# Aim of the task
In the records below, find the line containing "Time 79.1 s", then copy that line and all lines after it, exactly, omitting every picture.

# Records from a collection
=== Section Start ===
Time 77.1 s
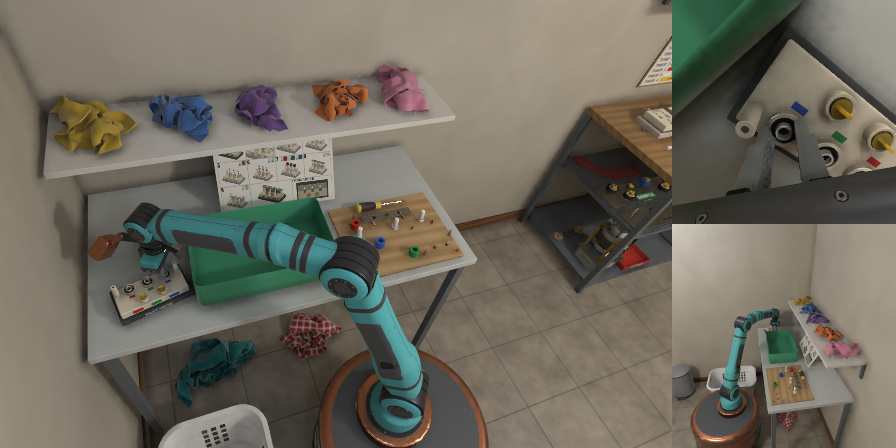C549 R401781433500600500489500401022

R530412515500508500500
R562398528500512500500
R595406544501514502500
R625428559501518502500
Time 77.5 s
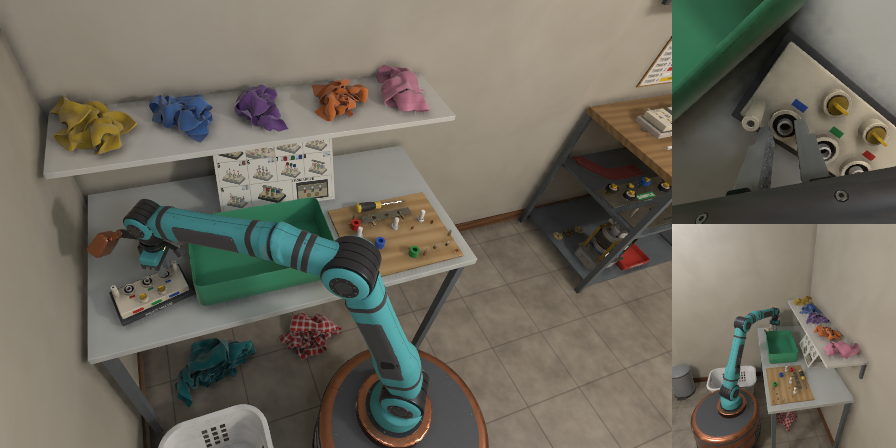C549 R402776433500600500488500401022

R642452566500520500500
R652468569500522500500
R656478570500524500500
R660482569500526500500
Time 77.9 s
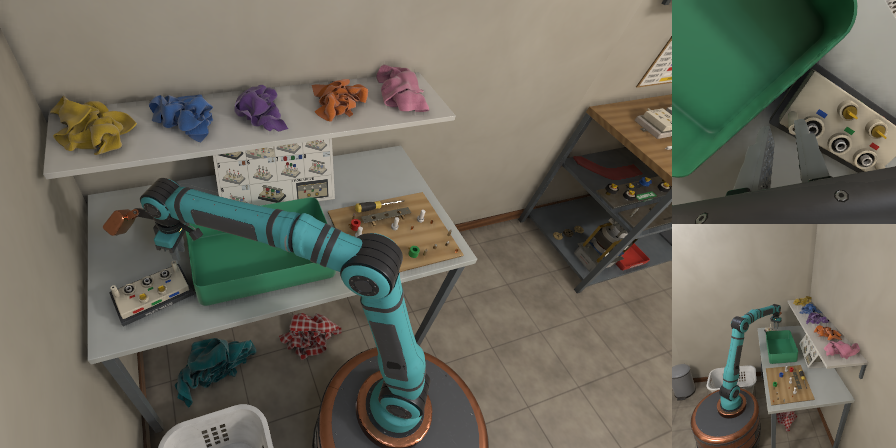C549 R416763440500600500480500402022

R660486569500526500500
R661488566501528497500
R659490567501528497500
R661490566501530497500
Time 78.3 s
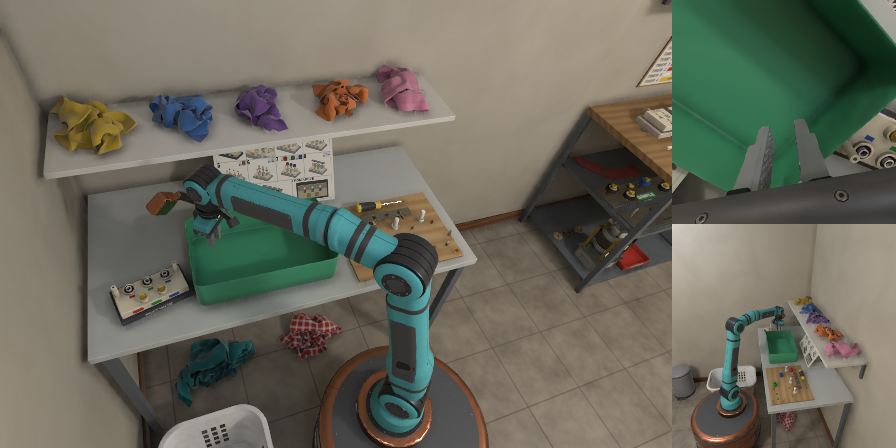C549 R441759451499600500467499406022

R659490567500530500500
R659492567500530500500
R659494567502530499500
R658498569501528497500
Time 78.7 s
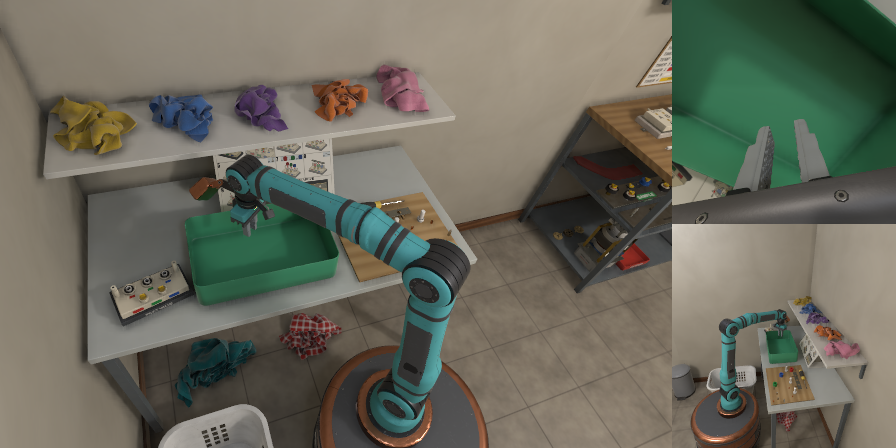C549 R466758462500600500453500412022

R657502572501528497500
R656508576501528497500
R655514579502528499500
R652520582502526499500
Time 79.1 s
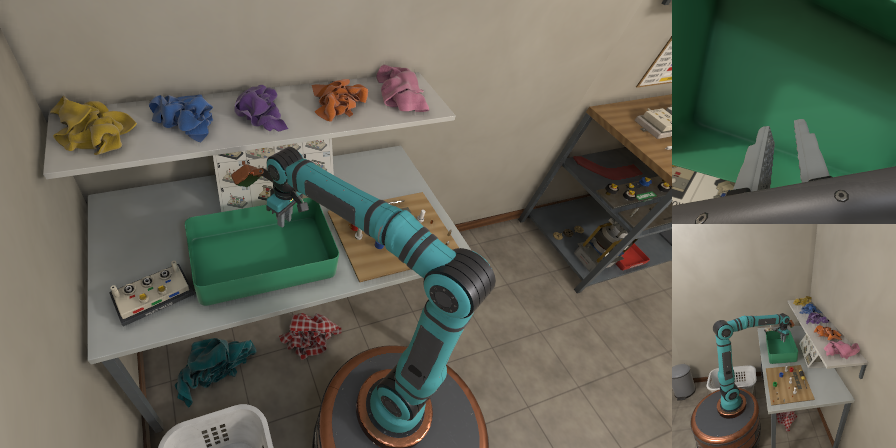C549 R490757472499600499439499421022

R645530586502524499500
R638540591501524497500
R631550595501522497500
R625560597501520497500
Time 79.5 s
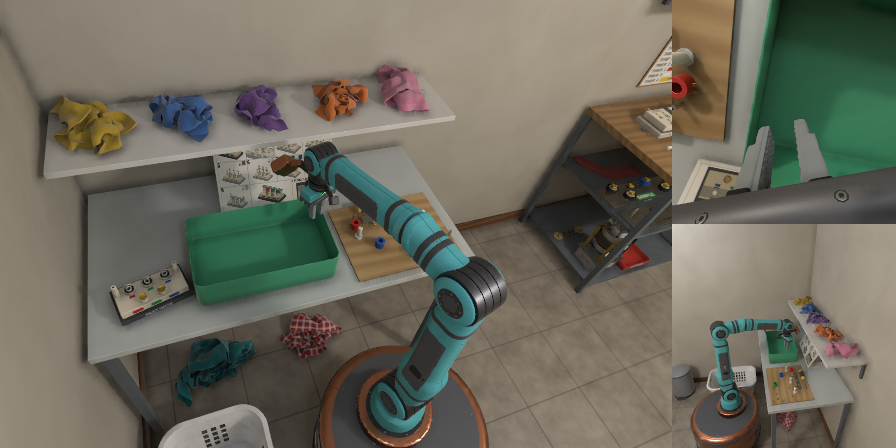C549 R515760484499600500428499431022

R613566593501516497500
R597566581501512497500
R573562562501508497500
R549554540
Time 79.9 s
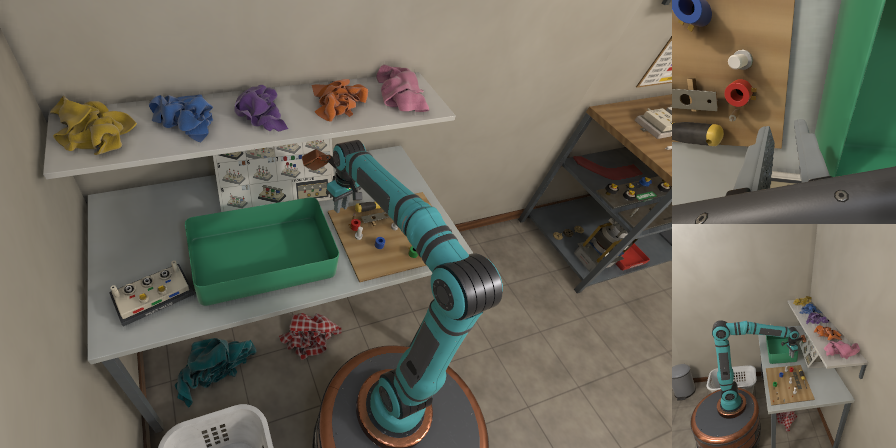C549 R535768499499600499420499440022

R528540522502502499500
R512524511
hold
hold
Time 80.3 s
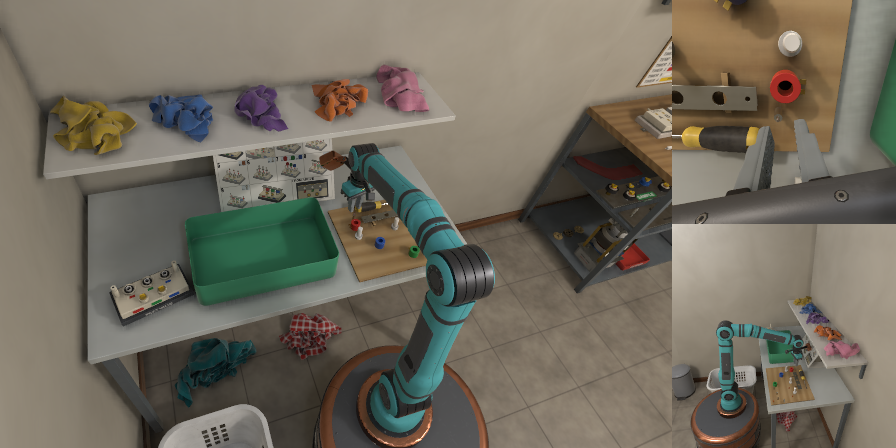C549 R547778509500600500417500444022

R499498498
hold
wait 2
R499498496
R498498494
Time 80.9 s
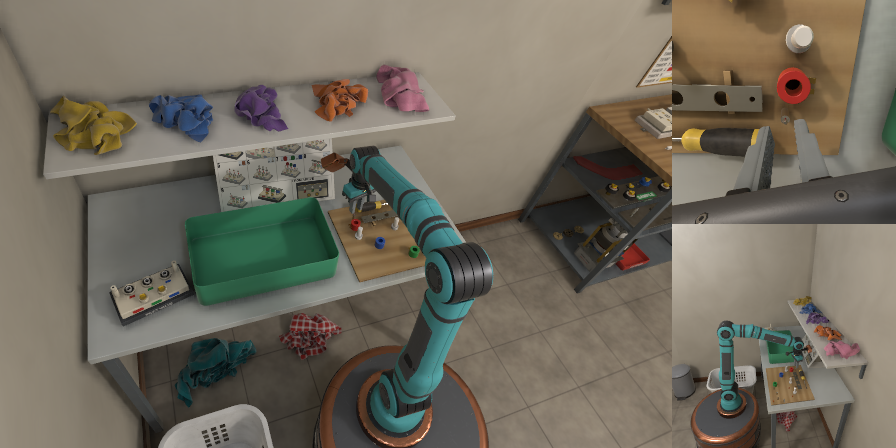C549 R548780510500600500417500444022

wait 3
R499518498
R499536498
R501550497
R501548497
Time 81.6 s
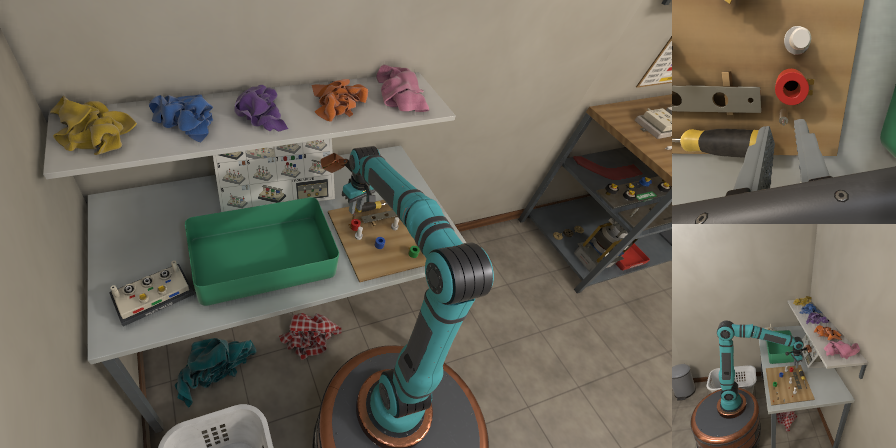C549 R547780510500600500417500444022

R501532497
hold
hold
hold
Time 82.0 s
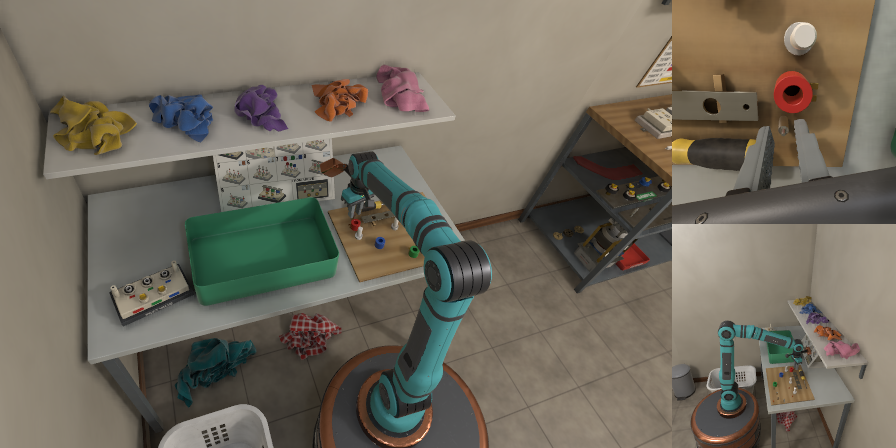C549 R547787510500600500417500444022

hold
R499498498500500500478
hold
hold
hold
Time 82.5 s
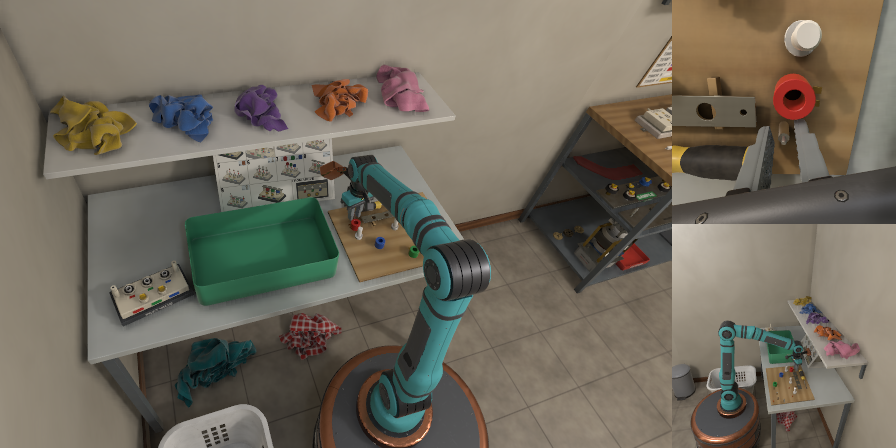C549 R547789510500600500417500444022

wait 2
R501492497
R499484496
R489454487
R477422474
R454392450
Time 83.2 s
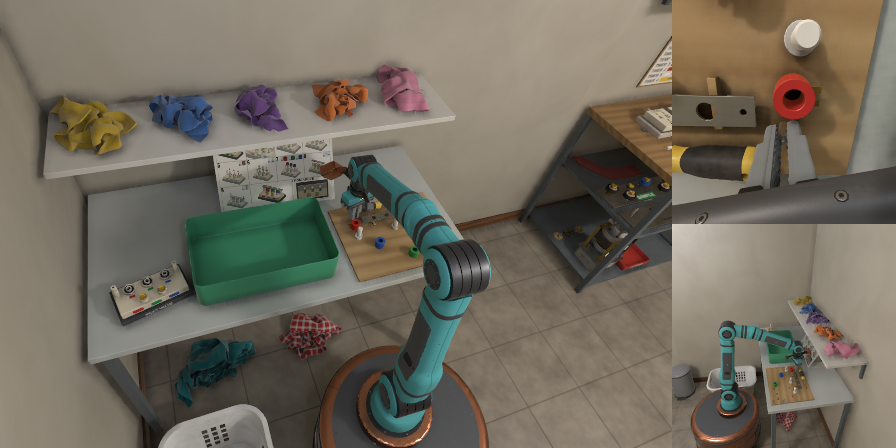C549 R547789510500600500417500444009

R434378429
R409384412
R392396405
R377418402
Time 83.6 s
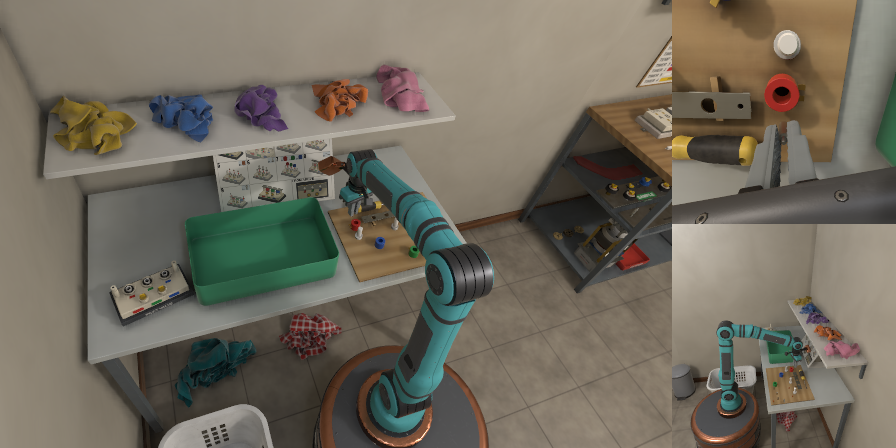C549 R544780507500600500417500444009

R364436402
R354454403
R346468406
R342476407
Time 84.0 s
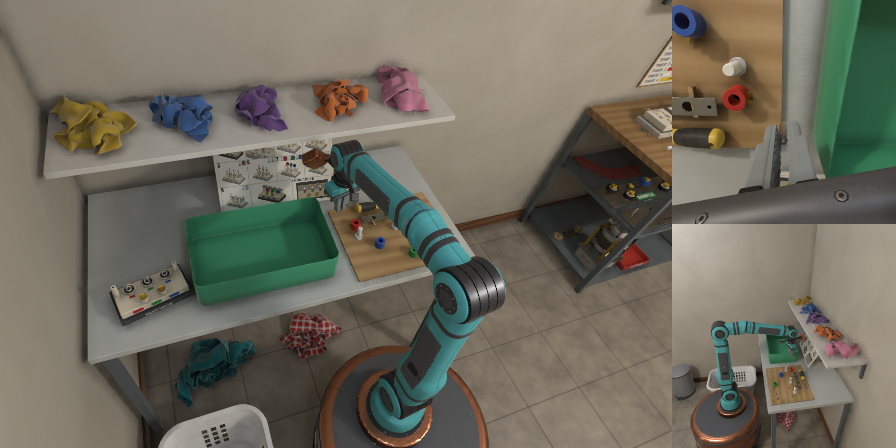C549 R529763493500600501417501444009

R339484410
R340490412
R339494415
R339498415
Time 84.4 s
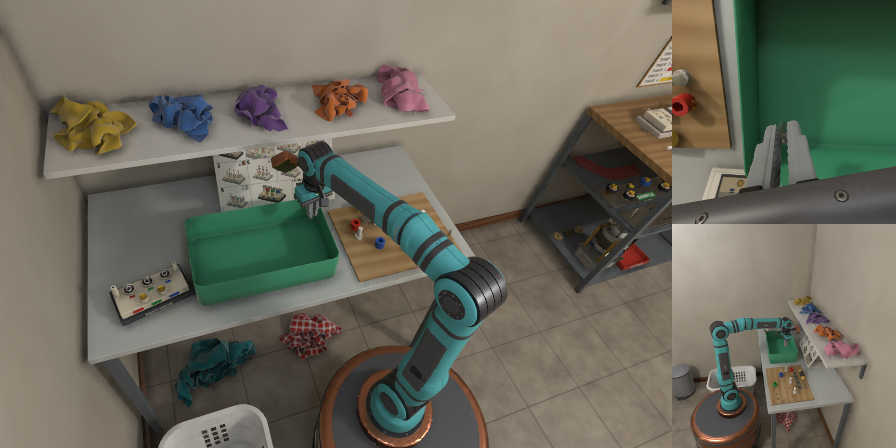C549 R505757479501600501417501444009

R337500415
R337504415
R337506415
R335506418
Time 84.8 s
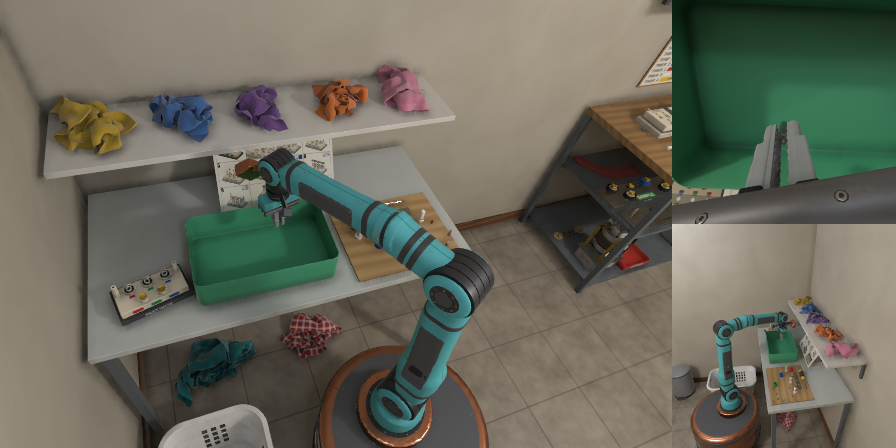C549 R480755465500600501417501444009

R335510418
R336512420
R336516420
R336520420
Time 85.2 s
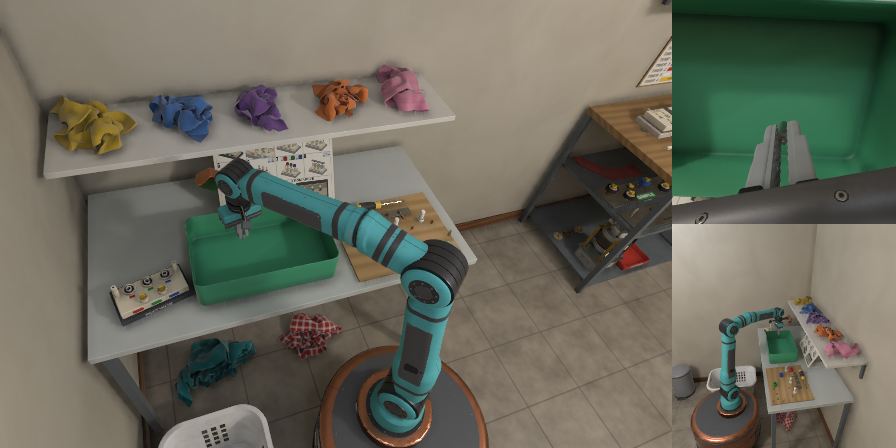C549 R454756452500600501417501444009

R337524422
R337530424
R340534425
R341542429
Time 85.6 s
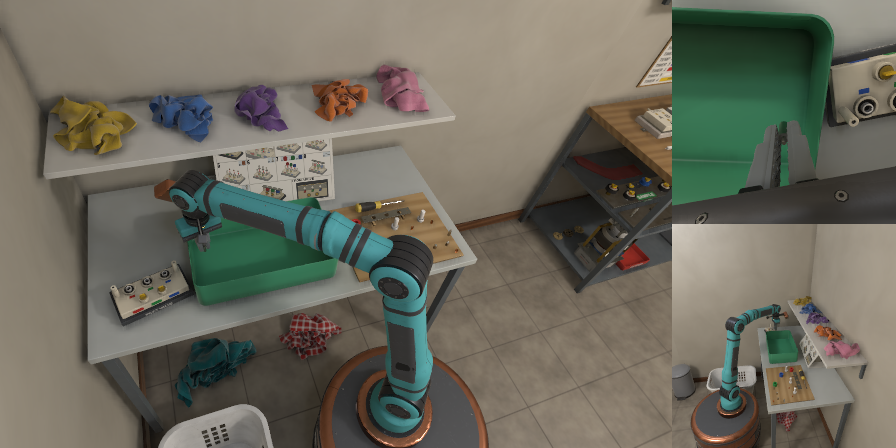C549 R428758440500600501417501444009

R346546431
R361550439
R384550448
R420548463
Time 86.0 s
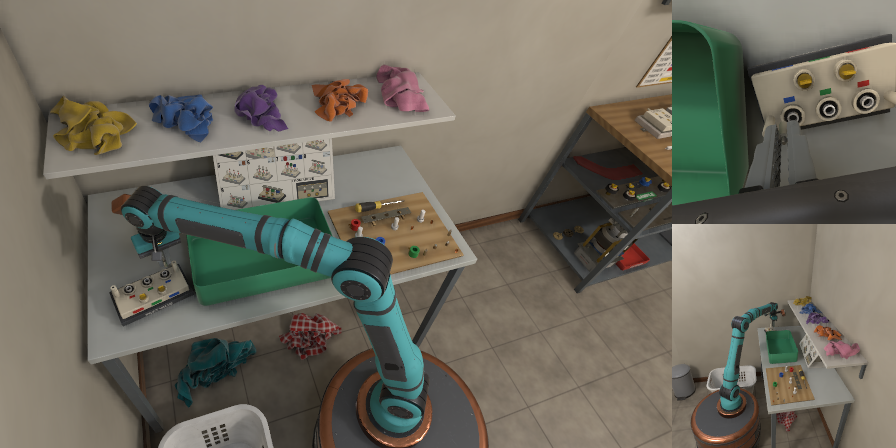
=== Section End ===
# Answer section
Time 79.1 s
C549 R490757472499600499439499421022

R645530586502524499500
R638540591501524497500
R631550595501522497500
R625560597501520497500
Time 79.5 s
C549 R515760484499600500428499431022

R613566593501516497500
R597566581501512497500
R573562562501508497500
R549554540
Time 79.9 s
C549 R535768499499600499420499440022

R528540522502502499500
R512524511
hold
hold
Time 80.3 s
C549 R547778509500600500417500444022

R499498498
hold
wait 2
R499498496
R498498494
Time 80.9 s
C549 R548780510500600500417500444022

wait 3
R499518498
R499536498
R501550497
R501548497
Time 81.6 s
C549 R547780510500600500417500444022

R501532497
hold
hold
hold
Time 82.0 s
C549 R547787510500600500417500444022

hold
R499498498500500500478
hold
hold
hold
Time 82.5 s
C549 R547789510500600500417500444022

wait 2
R501492497
R499484496
R489454487
R477422474
R454392450
Time 83.2 s
C549 R547789510500600500417500444009

R434378429
R409384412
R392396405
R377418402
Time 83.6 s
C549 R544780507500600500417500444009

R364436402
R354454403
R346468406
R342476407
Time 84.0 s
C549 R529763493500600501417501444009

R339484410
R340490412
R339494415
R339498415
Time 84.4 s
C549 R505757479501600501417501444009

R337500415
R337504415
R337506415
R335506418
Time 84.8 s
C549 R480755465500600501417501444009

R335510418
R336512420
R336516420
R336520420
Time 85.2 s
C549 R454756452500600501417501444009

R337524422
R337530424
R340534425
R341542429
Time 85.6 s
C549 R428758440500600501417501444009

R346546431
R361550439
R384550448
R420548463
Time 86.0 s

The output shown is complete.